N’ayant pas supporté l’ambiance et la tournure des évènements, le héros se sentant anéanti par l’acharnement du destin, il décida de continuer son long chemin, jusqu’au lever du soleil. Quatrième chapitre, «
Morning », l’aventurier n’ayant toujours pas digéré ce qu’il venait de vivre, il se posa sur la haute colline pour se ressaisir et regarder le lever du soleil, tout en jouant de la harpe, assisté par une chorale mélancolique ainsi que par un jeu de piano angélique, calme et attendrissant, qui l'accompagnera jusqu’à la fin de son périple. Cinquième et dernier chapitre « Dreams », le héros se dirige vers le bout de son rêve, tout en franchissant les obstacles s’opposant à lui pour atteindre le château, là où son trésor est supposé être. Pour une ambiance finale, les instruments jouent le tout pour le tout, pour rendre la finale émouvante, dramatique et marquante pour l’auditeur. Un piano qui crée le suspense, avec un jeu alléchant et rapide, en même temps soutenu par une orchestration digne des plus grands films fantastiques.
Pour terminer, la musique de « Depressive
Silence » a quelque chose d’inoubliable et d'épique, et chanceux sont les quelques mordus de "l'Ambient" qui la possèdent. En effet, ce disque est une pièce rare, étant donné que le monde de nos deux créateurs a disparu depuis bien longtemps, laissant derrière lui quelques productions difficiles voire impossibles à trouver.
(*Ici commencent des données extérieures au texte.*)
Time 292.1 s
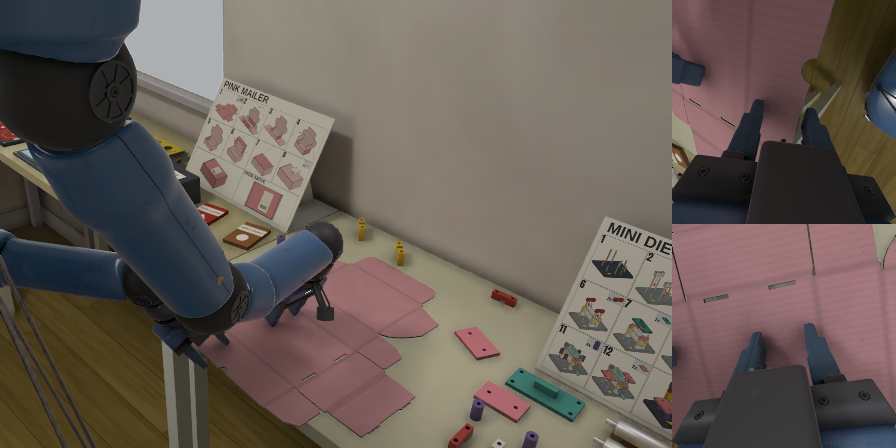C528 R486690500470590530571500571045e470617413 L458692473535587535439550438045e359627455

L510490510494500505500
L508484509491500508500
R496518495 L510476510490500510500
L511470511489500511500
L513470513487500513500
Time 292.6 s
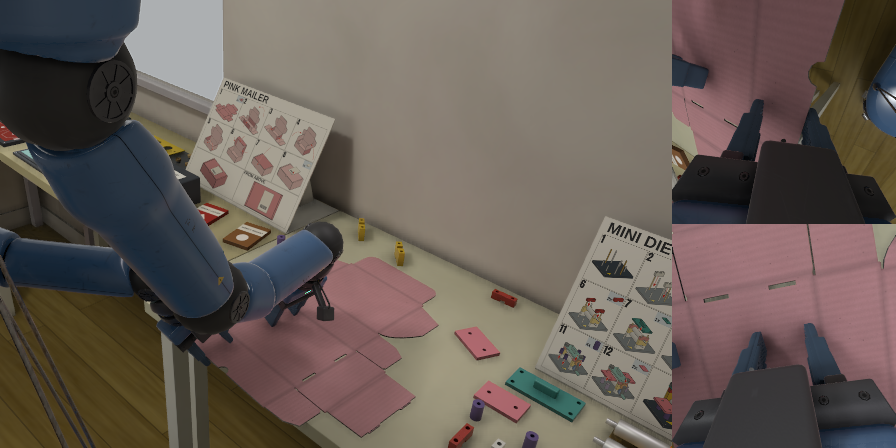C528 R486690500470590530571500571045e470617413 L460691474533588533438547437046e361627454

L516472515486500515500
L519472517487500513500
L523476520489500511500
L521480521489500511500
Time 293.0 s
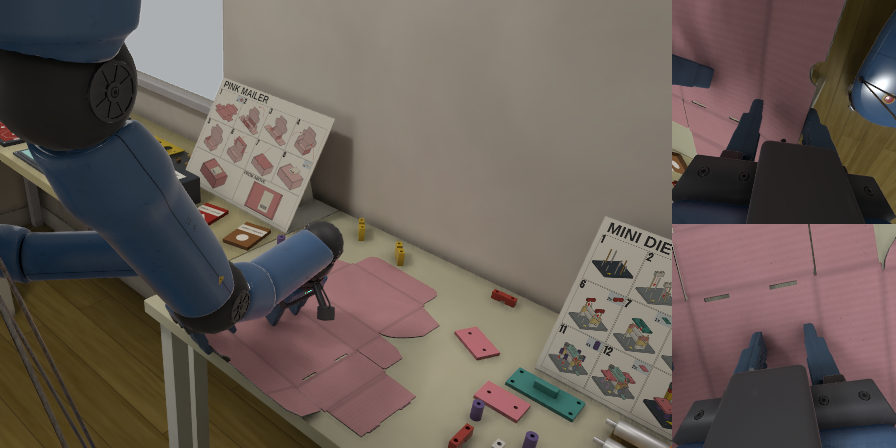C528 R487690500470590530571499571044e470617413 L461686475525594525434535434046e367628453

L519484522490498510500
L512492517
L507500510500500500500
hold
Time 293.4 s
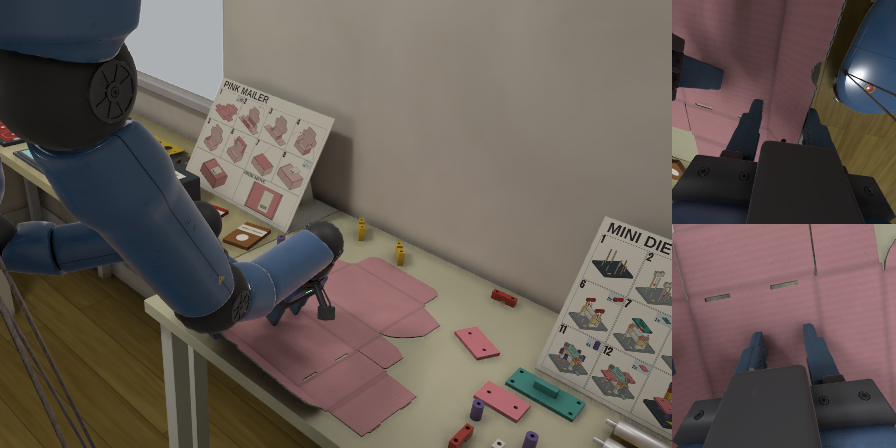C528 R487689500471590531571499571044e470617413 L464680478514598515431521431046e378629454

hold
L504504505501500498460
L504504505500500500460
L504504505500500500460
Bon, si vous êtes quelqu’un de téméraire, un fan de «
Dark Ambient » ou bien un collectionneur, qui ne recule devant rien pour obtenir une petite perle rare comme cette cassette, pourquoi ne pas faire une petite quête via le net pour la dénicher?
Depressive Silence est duo de génies qui sont hélas bien trop restés dans l'ombre comme tant d'autres évidement et cela me dégoute.
Rare est qu'une musique me transporte autant...je suis en train d'écouter cet album que tu as franchement bien chroniqué. Je te donne mon avis une fois que j'ai fini l'écoute.
Néanmoins je dois dire que j'ai eu un petit sourire au lèvres quand j'ai remarqués que enfin quelques personnes de SOM (du moins...) porte un un intérêt à cette pure merveille qu'est Depressive Silence...
Wow... si j'avais su que quelqu'un avait chroniqué ça sur SoM ! Bravo !
Je suis en train de réécouter pour la énième fois cette petite merveille que j'ai découverte sur internet il y a quelques temps et c'est l'une des plus belles choses que j'ai pu écouter dans ma vie ! On sent la vieille production avec quelques défauts sur l'enregistrement mais quelle importance, c'est une oeuvre d'art malgré tout. Je pleure à chaque fois que j'écoute Atmosphere.